Of those mentioned, the top concern for hospitals appears to be a reduction in payment for evaluation and management services, an idea the Medicare Payment Advisory Commission recommended in its March 2012 report. The panel suggested Congress direct HHS to reduce payment rates for evaluation and management office visits provided in hospital outpatient departments so that payment rates are equal whether they occur in those settings or in a doctor's office. It also called for a three-year phase-in process.
By MedPAC's estimates, the change would lower Medicare spending by between $1 billion and $5 billion over five years. That figure could change if an automatic 2% Medicare cut takes place in early February under the Budget Control Act of 2011, MedPAC noted in its recommendation.
Tonya Wells, vice president of federal public policy and advocacy at Trinity Health, said she has not heard definitely that evaluation and management services will be used as a cost-cutting measure in the debt talks, but it's a considerable concern for the Catholic system, which is based in Livonia, Mich., and operates nearly 50 hospitals, mostly in the Midwest.
“All of the folks on the Hill have acknowledged that it is an option,” Wells said, adding that Trinity has worked to educate lawmakers about the differences in services at hospital outpatient settings and doctor's offices and what implications the cuts would have on hospitals and their outlying communities. For example, Dr. F. Remington Sprague, vice president and chief medical officer at Trinity Health's Mercy Health Partners, told Modern Healthcare that the reduction in evaluation and management services would have a severe impact on the staffing of hospital outpatient departments.
According to Trinity Health's analysis, payment cuts for evaluation and management services would reduce Trinity's Medicare revenue by between $20 million and $25 million annually, or about 0.5% of the system's net hospital revenue. Trinity reported operating income of $270 million in fiscal 2012, a 3% margin on $8.9 billion in unrestricted revenue, according to audited financial statements.

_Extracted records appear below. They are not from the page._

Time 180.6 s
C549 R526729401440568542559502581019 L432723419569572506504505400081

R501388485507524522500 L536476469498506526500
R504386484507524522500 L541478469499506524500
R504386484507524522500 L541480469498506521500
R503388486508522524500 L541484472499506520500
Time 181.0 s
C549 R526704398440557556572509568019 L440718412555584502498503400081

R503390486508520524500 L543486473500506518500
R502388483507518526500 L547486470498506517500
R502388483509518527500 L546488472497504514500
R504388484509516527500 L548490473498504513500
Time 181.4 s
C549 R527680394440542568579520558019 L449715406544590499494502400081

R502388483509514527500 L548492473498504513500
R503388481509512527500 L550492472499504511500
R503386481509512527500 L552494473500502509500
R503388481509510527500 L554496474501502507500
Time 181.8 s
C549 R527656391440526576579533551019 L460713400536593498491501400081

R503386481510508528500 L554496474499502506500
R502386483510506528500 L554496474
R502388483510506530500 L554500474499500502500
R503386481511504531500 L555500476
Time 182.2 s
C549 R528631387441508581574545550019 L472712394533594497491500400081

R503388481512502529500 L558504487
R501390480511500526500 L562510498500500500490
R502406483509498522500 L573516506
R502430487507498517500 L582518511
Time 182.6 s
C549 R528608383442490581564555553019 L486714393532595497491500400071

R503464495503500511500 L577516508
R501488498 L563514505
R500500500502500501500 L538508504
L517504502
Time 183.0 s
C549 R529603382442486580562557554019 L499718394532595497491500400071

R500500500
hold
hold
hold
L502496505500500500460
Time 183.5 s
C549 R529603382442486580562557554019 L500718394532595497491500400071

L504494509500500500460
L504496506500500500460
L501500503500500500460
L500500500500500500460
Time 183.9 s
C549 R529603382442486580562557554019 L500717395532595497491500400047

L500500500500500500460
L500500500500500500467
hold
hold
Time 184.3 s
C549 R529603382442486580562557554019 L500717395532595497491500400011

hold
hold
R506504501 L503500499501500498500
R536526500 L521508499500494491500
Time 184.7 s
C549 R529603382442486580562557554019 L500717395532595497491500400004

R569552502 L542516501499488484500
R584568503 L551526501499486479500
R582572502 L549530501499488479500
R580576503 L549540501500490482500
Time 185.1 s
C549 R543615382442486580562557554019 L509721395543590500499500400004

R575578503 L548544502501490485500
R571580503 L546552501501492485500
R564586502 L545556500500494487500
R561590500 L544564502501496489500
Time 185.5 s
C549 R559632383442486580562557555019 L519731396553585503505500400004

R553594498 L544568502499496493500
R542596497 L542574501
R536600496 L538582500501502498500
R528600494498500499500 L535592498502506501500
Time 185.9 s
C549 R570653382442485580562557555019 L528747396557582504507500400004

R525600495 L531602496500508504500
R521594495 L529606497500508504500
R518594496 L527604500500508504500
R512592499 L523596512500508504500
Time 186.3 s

And evaluation and management services garnered more attention last week. The American Hospital Association sent a six-page letter to MedPAC outlining the AHA's concerns about MedPAC's proposal to expand its site-neutral payment policy for hospital outpatient department services to an additional 71 payment categories beyond its March recommendation to cut payment for 10 evaluation and management services.
“When combined with the E/M cuts already recommended by the commission,” wrote Linda Fishman, senior vice president of public policy analysis and development at the AHA, “the site-neutral payment policies would impose deep cuts of $2 billion per year on routine services that are integral to the service mission of hospitals.”